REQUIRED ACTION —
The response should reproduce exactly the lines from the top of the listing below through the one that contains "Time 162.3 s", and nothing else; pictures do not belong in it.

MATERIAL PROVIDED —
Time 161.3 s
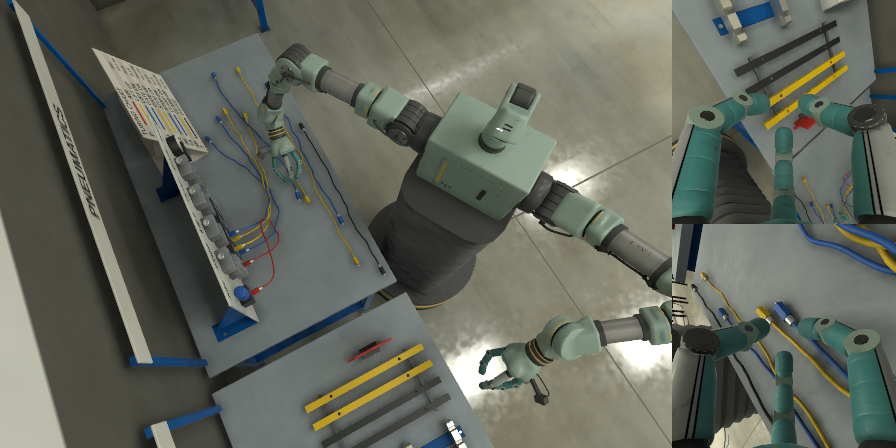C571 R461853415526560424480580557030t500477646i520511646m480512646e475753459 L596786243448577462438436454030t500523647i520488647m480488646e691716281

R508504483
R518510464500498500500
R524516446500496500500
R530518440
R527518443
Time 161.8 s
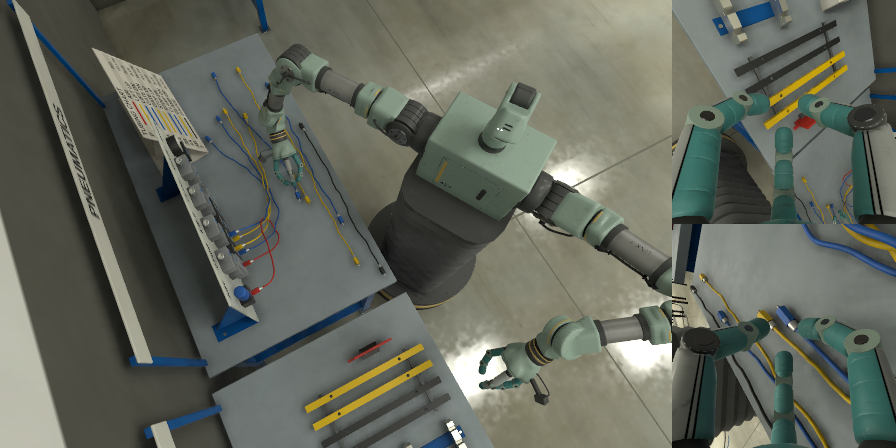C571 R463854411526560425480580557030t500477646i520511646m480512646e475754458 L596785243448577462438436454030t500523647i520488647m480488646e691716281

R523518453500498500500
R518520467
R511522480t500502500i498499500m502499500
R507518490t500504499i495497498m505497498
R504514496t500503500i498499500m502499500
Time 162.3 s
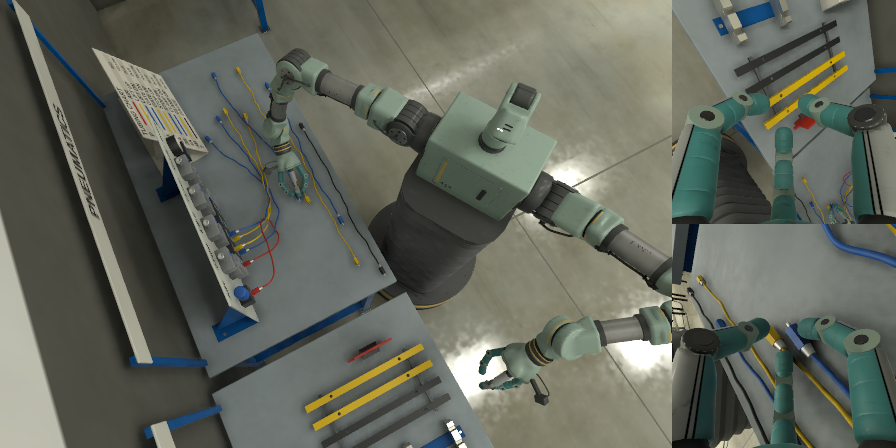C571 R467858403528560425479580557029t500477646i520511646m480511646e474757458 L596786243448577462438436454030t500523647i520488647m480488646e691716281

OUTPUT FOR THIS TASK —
Time 161.3 s
C571 R461853415526560424480580557030t500477646i520511646m480512646e475753459 L596786243448577462438436454030t500523647i520488647m480488646e691716281

R508504483
R518510464500498500500
R524516446500496500500
R530518440
R527518443
Time 161.8 s
C571 R463854411526560425480580557030t500477646i520511646m480512646e475754458 L596785243448577462438436454030t500523647i520488647m480488646e691716281

R523518453500498500500
R518520467
R511522480t500502500i498499500m502499500
R507518490t500504499i495497498m505497498
R504514496t500503500i498499500m502499500
Time 162.3 s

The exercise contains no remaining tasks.